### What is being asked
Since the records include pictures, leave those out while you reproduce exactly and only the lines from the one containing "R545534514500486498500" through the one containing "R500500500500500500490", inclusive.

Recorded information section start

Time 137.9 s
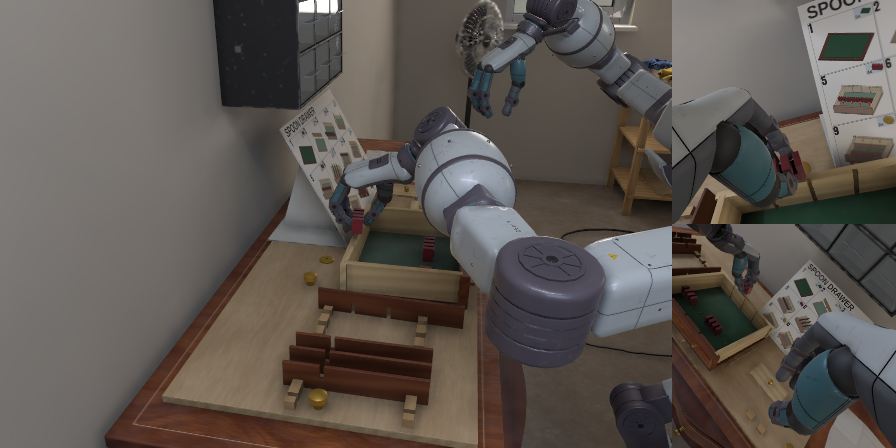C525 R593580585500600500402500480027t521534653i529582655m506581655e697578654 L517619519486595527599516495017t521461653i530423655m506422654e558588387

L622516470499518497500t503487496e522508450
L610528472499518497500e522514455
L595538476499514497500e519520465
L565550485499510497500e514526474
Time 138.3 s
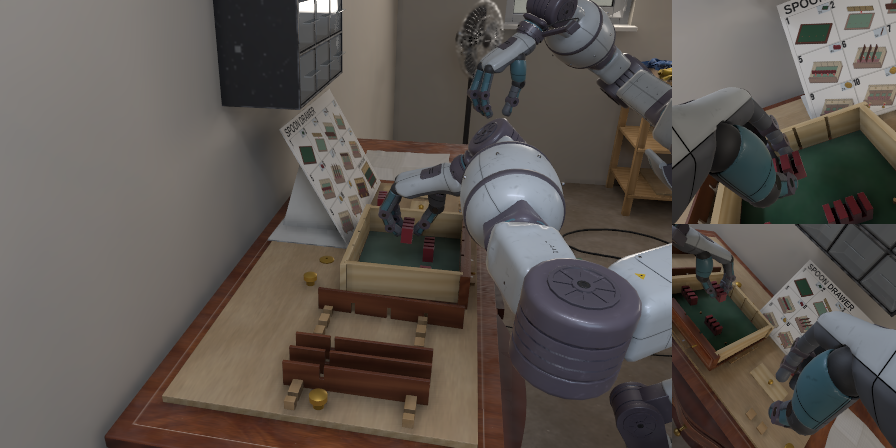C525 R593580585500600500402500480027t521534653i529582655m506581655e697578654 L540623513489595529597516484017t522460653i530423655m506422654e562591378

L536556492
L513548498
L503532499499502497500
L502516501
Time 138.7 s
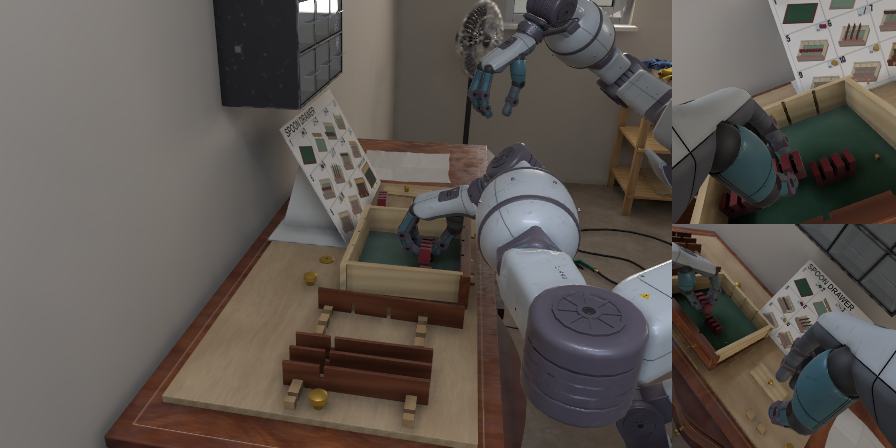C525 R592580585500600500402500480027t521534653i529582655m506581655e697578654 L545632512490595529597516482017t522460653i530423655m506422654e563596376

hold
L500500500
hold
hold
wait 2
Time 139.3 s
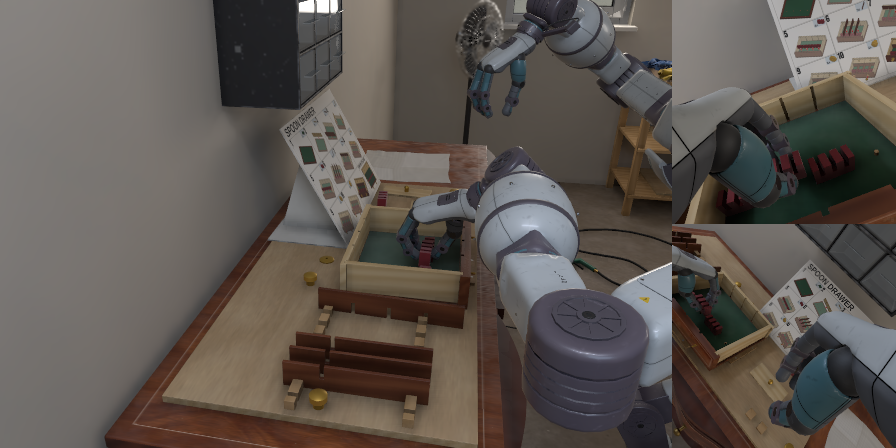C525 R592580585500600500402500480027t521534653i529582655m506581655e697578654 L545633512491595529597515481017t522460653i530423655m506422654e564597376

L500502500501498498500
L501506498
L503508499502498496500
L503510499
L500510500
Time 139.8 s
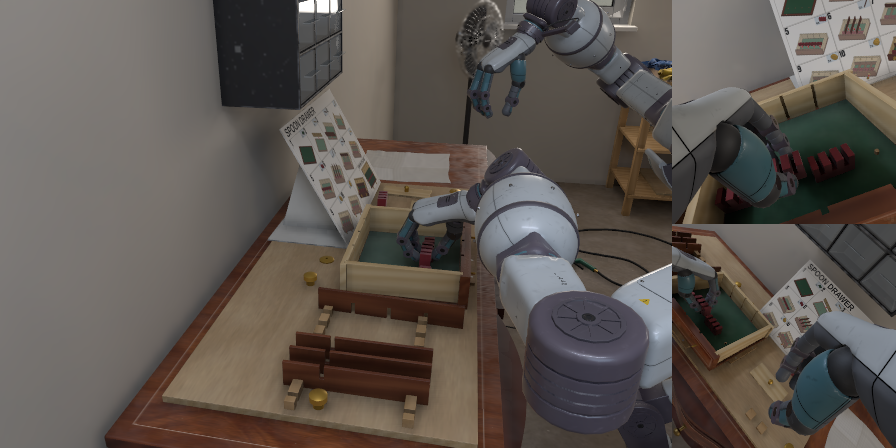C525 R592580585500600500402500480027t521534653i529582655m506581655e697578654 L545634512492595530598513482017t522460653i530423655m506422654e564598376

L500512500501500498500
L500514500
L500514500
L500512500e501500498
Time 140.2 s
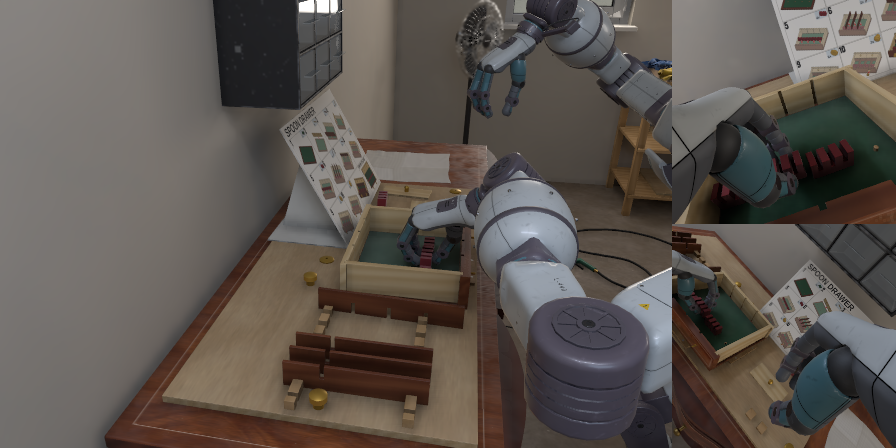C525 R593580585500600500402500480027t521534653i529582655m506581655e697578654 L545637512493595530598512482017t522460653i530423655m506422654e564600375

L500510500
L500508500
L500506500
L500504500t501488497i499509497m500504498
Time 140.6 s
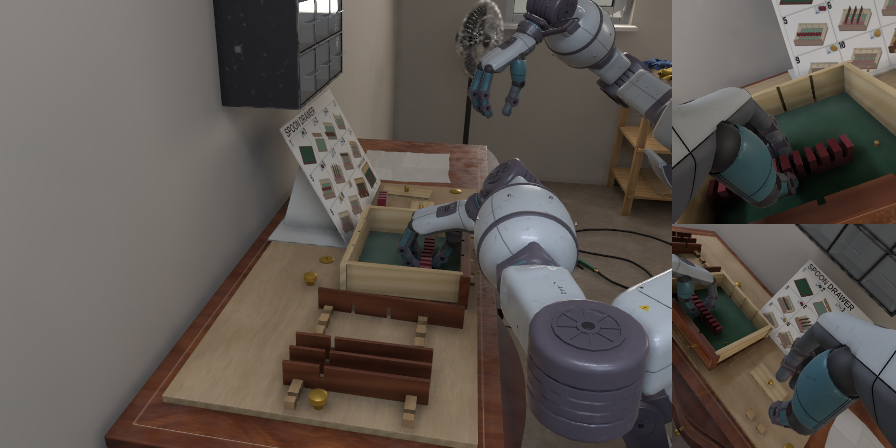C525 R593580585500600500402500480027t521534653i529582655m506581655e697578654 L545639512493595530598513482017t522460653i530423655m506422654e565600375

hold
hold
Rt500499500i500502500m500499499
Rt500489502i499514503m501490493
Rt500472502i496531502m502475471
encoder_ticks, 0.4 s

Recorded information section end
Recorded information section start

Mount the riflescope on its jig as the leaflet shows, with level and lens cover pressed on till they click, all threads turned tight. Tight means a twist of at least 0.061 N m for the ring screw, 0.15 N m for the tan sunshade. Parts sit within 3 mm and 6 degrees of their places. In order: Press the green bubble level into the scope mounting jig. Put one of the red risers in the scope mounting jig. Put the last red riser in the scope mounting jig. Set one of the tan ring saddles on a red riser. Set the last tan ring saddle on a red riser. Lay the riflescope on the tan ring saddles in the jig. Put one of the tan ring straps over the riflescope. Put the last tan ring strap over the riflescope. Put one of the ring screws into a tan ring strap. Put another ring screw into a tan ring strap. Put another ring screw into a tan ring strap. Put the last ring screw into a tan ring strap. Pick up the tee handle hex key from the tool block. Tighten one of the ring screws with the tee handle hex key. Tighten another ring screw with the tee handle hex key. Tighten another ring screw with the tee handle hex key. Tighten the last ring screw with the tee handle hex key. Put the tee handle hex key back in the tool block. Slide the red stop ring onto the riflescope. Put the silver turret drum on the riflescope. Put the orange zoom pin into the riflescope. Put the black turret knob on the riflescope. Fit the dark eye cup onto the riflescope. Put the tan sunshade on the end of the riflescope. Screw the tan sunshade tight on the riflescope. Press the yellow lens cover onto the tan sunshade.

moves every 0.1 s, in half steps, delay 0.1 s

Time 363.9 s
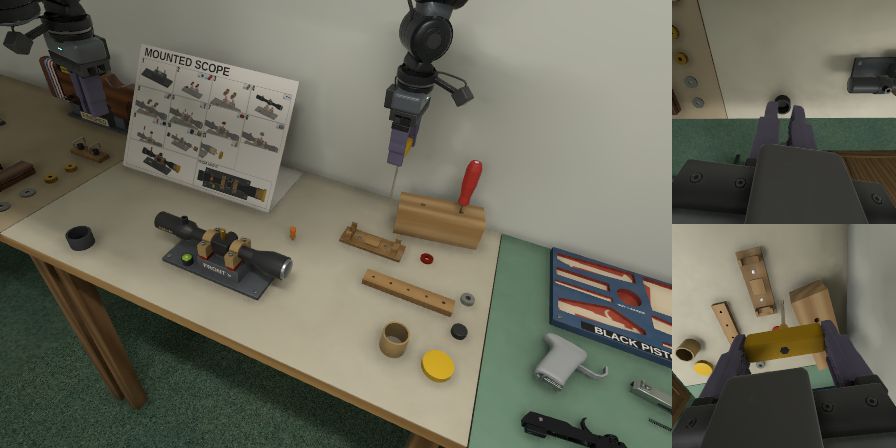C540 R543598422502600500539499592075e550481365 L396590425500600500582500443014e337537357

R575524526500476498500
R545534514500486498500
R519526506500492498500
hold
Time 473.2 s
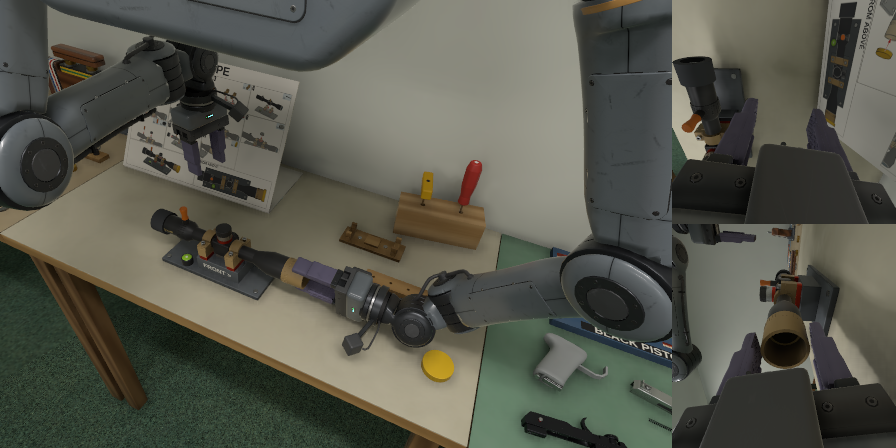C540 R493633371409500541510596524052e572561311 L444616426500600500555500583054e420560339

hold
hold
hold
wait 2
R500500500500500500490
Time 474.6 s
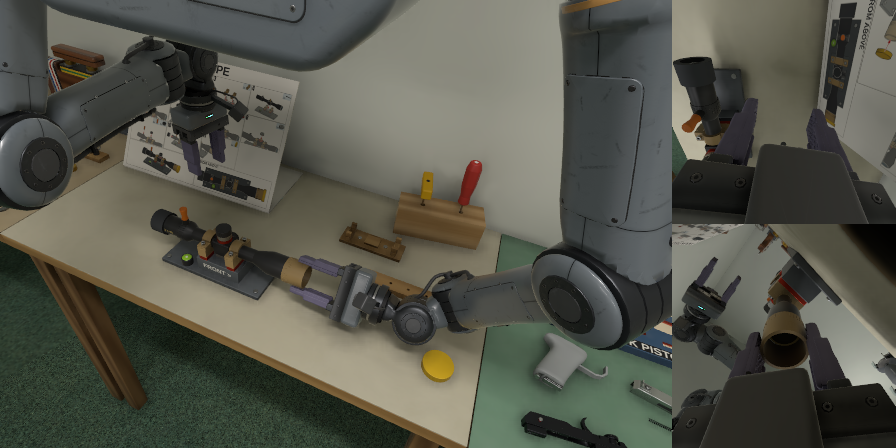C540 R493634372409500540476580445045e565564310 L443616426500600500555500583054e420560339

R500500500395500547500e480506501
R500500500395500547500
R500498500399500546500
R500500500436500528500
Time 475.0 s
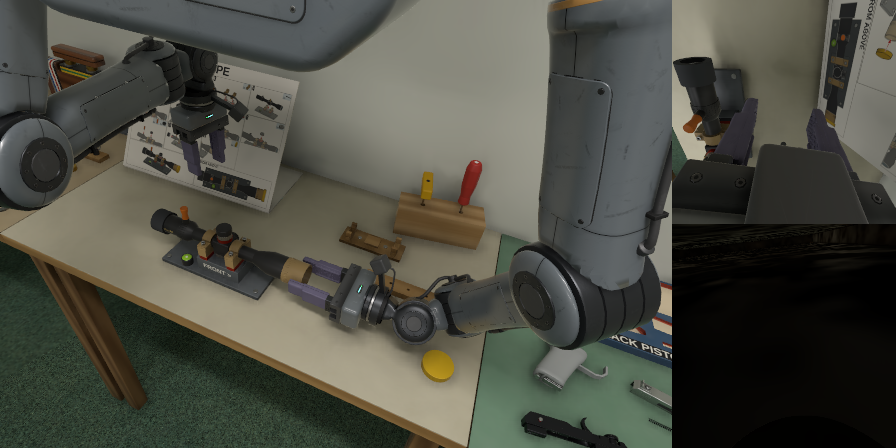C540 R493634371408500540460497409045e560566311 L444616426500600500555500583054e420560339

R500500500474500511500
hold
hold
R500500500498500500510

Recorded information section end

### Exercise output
R545534514500486498500
R519526506500492498500
hold
Time 473.2 s
C540 R493633371409500541510596524052e572561311 L444616426500600500555500583054e420560339

hold
hold
hold
wait 2
R500500500500500500490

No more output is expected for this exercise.